Blog Post No. 435
With all hands on deck working to finish Break/Interrupt by next week, there it’s anything else going on for me to talk about. Since I’m still hiding at home, I don’t even have the day job to complain about or regular excursions around the city on which to muse. I’m always excited to get to the end of a project, but I seem extra eager for this one. Since time in the pandemic is so weird, it’s felt like I’ve been writing and editing this thing for a year and not the eight months it’s really been. Wow, it’s only been eight months. Also strange to think about.
I have done a few small things while the novella has been in progress. I wrote a short story during the Virtual Writing Retreat. I made some major progress towards the ebooks, too (though, I should really have wrapped that up by now). Thinking about it while I desperately try to flush out a topic for this week’s post. Finishing the ebooks really has to be what I do next. If I can get the full novella series out as ebooks in the major online stores, I can push the sales and maybe get some income and a bit more of a following while I switch gears for the summer and dive into the Invasion Novel edits.

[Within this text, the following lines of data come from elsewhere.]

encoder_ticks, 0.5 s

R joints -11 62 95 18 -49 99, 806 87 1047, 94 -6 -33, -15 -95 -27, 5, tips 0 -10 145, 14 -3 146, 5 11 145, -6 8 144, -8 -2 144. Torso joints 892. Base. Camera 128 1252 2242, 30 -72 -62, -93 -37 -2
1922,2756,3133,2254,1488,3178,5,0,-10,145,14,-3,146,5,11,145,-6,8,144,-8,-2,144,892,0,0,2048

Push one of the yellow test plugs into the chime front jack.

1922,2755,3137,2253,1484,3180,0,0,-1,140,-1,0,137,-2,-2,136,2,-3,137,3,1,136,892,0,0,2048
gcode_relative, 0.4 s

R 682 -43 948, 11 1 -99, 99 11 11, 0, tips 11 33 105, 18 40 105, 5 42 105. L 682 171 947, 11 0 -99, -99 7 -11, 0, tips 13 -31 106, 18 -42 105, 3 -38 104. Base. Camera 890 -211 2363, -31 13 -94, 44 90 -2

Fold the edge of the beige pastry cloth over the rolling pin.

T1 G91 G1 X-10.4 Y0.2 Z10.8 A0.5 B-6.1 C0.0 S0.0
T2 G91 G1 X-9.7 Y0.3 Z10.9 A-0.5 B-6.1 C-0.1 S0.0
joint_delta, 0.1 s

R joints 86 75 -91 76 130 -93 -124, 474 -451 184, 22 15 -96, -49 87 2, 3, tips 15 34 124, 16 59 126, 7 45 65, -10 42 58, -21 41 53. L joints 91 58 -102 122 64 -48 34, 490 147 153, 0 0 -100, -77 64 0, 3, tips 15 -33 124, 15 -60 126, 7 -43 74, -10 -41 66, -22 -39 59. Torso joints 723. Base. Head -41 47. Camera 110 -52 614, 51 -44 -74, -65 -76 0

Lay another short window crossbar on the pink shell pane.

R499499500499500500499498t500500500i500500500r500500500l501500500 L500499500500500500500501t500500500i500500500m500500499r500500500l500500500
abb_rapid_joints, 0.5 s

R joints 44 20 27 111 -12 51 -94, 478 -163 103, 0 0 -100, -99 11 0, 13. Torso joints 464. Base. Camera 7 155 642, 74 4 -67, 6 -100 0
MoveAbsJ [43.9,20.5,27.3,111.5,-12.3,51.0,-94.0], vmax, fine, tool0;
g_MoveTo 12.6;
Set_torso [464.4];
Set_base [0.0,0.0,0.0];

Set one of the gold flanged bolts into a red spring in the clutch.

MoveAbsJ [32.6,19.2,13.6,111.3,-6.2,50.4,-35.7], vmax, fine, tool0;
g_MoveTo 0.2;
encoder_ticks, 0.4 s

It’s a bit of wishful thinking, but like with most things, if you don’t try, you’ll never succeed. The worst thing that can happen from getting the ebooks out is that I don’t sell any (barring some major screwup that fills them with profanity or something and burns my nonexistent image as an author). I still want to get another one or two short stories written before I really roll up the sleeves and get to work on the novel, but I also don’t want to wait too long. August will be here before I know it and I’ll have to jump into the first draft of Snow From a Distant Sky, the next novella.
It’s all a balancing act and I have no idea which is the right way to lean, but if I put my head down and keep working, changing direction when it makes sense, I should eventually get to a destination. Ideally that’s one where I am a full-time author making enough money that I’m not quite as stressed out about the future. Thinking about the future every now and again isn’t a bad idea and I’ve been putting more effort into it the last few years, but if you let yourself get consumed with worry and can’t enjoy anything about the now, what’s the point. Really, I’m mostly just excited to get the new novella out and the stress of the coming deadline seeps into everything, even though I should be able to get everything done in time.
Stress is nuts. At least I’m going to have a new book to show for it! I can’t wait to show the cover off, you’re going to love it!